コスチューム姿のジョギングし、
公共交通機関のバスへの乗車、
地下鉄線やエレベーターに乗車、
それらの時間、すべて人々の視線をやり過ごし、
パラジウムビルに到着する必要があったのです。
その途中、目的地に向かう交通機関の中で、彼の考えを占めていたのは、たった一つの事でした。
彼女のこと。
彼は知っていました。
レディージャスティスには信じられないほどの完璧なお尻があり、
フェリックスは、自分がそれに狂ったように恋をしていることを…。
時折、彼女の携帯型コミュニケータで何かを読むのを見る時の、
彼女の背中からお尻までの滑らかな曲線、彼女の顔の真剣な表情、
彼はそれらを、うっとりと思い出しては、それら全てに、驚嘆し、魅了されてニヤニヤしていました。

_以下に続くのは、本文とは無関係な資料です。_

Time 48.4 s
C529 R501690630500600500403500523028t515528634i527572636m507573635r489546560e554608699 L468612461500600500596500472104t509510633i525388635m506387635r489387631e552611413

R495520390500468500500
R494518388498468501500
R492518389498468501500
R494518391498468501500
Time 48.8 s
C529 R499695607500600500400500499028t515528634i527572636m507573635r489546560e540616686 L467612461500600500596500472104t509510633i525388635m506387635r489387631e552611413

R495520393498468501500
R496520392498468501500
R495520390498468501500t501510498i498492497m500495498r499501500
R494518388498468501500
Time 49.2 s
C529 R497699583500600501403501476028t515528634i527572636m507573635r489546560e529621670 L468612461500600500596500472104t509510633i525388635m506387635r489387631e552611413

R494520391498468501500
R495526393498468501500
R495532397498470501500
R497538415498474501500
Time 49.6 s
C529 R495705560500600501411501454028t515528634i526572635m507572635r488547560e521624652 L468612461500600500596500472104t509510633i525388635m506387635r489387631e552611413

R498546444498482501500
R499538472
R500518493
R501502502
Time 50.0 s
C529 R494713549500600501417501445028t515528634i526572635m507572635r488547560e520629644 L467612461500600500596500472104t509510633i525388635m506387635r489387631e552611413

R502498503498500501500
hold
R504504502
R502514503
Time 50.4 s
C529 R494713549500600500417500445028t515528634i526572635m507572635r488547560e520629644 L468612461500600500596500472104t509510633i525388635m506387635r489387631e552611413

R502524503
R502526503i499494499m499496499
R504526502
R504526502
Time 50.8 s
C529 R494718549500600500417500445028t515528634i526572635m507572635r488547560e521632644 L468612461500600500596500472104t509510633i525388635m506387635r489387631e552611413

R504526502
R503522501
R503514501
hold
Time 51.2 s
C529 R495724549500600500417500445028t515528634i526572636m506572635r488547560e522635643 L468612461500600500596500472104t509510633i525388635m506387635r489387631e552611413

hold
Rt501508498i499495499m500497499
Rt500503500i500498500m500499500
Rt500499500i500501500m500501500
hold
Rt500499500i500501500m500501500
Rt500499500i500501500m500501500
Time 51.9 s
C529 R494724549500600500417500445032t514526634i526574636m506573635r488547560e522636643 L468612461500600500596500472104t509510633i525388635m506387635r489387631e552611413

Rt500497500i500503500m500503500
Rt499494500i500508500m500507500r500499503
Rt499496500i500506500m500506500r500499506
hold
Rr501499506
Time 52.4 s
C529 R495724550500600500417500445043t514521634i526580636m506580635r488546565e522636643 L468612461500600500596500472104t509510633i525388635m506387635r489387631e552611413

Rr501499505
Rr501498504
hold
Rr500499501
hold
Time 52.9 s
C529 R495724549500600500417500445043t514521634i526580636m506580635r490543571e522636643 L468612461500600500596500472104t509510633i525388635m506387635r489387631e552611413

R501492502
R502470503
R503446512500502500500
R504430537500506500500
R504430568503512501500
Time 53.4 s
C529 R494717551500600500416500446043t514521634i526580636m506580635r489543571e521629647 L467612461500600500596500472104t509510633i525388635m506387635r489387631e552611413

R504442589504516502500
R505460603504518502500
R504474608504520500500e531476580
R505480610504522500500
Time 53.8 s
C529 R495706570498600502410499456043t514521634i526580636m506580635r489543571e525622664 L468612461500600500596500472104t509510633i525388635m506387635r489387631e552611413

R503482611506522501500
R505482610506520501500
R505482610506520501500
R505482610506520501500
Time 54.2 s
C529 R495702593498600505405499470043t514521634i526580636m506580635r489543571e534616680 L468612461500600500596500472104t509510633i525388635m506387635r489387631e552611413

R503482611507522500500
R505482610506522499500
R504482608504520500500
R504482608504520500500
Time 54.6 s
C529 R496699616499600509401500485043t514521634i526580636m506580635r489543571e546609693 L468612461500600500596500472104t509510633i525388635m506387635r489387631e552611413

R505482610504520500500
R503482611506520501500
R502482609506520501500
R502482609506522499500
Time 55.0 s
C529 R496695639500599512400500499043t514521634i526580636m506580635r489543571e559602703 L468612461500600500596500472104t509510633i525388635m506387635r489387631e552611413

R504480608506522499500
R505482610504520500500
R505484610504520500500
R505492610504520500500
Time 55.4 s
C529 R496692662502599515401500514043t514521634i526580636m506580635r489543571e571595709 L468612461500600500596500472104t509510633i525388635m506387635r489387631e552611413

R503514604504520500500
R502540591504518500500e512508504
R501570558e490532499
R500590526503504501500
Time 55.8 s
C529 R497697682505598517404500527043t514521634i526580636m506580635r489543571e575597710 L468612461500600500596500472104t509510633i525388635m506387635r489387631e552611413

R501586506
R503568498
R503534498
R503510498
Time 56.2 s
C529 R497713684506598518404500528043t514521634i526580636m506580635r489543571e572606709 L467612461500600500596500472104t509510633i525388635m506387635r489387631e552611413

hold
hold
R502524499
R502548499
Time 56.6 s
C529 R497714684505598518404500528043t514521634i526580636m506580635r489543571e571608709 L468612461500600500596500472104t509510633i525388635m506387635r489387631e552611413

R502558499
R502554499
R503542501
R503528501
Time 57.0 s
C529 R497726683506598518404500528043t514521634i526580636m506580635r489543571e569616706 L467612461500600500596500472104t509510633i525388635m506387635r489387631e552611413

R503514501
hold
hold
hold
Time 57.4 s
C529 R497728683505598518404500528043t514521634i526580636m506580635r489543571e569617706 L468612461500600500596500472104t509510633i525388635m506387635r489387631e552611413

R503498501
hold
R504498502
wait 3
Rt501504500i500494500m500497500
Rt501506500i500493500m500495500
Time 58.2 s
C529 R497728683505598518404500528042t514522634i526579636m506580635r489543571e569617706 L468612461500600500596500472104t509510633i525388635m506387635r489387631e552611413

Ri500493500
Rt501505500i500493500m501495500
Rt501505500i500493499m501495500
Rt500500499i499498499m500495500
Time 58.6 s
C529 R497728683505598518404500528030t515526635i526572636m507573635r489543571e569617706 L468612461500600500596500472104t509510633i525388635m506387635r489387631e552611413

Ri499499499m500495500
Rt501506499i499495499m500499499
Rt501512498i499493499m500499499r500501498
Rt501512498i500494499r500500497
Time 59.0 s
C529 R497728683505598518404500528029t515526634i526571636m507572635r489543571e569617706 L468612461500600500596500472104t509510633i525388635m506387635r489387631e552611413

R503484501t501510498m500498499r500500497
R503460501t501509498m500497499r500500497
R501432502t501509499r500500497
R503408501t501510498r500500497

周りにいた地下鉄の乗客から見れば、彼は相当気持ちが悪かったと思います。
ただ、彼女が赤毛だったという事実は…
とうとう、彼にそれを思い出させてしまいました…そして
その事が急にドキドキと彼の心臓を打ち始めさせました。
(あ――――っ!!?よく考えりゃ、そっくりじゃないか、その声、その喋り方…僕のママに)
しかし、それは、また、さらに彼を興奮させる材料にしかなりませんでした。
彼には、彼のママに長年抱いてきた、強い近親相関願望があったのですから…
だからこそ、会って確かめようと強く思いました。
彼女が彼のママなのか、どうかを…。